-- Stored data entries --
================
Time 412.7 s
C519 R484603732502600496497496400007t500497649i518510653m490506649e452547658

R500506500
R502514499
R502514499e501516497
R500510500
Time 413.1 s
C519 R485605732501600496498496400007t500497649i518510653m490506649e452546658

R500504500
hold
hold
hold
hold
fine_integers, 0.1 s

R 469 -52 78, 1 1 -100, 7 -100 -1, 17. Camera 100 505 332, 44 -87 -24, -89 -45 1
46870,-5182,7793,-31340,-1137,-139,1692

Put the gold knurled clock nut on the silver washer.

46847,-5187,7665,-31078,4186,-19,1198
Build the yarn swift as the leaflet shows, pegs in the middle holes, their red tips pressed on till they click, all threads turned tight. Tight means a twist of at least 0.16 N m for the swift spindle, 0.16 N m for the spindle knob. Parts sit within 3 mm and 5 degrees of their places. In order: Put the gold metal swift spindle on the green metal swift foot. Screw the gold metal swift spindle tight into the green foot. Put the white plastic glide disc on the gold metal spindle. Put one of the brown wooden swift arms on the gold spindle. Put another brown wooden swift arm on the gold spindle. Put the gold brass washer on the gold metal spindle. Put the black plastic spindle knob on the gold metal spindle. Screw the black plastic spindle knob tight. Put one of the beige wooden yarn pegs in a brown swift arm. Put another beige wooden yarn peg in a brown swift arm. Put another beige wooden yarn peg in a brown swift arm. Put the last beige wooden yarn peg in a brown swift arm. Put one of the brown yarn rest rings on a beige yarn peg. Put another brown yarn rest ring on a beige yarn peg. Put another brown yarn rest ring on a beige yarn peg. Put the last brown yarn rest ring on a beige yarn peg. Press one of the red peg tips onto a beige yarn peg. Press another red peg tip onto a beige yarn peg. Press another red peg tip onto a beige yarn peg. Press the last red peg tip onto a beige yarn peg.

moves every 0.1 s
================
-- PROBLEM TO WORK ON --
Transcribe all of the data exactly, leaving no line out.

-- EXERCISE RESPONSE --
Time 412.7 s
C519 R484603732502600496497496400007t500497649i518510653m490506649e452547658

R500506500
R502514499
R502514499e501516497
R500510500
Time 413.1 s
C519 R485605732501600496498496400007t500497649i518510653m490506649e452546658

R500504500
hold
hold
hold
hold
fine_integers, 0.1 s

R 469 -52 78, 1 1 -100, 7 -100 -1, 17. Camera 100 505 332, 44 -87 -24, -89 -45 1
46870,-5182,7793,-31340,-1137,-139,1692

Put the gold knurled clock nut on the silver washer.

46847,-5187,7665,-31078,4186,-19,1198
Build the yarn swift as the leaflet shows, pegs in the middle holes, their red tips pressed on till they click, all threads turned tight. Tight means a twist of at least 0.16 N m for the swift spindle, 0.16 N m for the spindle knob. Parts sit within 3 mm and 5 degrees of their places. In order: Put the gold metal swift spindle on the green metal swift foot. Screw the gold metal swift spindle tight into the green foot. Put the white plastic glide disc on the gold metal spindle. Put one of the brown wooden swift arms on the gold spindle. Put another brown wooden swift arm on the gold spindle. Put the gold brass washer on the gold metal spindle. Put the black plastic spindle knob on the gold metal spindle. Screw the black plastic spindle knob tight. Put one of the beige wooden yarn pegs in a brown swift arm. Put another beige wooden yarn peg in a brown swift arm. Put another beige wooden yarn peg in a brown swift arm. Put the last beige wooden yarn peg in a brown swift arm. Put one of the brown yarn rest rings on a beige yarn peg. Put another brown yarn rest ring on a beige yarn peg. Put another brown yarn rest ring on a beige yarn peg. Put the last brown yarn rest ring on a beige yarn peg. Press one of the red peg tips onto a beige yarn peg. Press another red peg tip onto a beige yarn peg. Press another red peg tip onto a beige yarn peg. Press the last red peg tip onto a beige yarn peg.

moves every 0.1 s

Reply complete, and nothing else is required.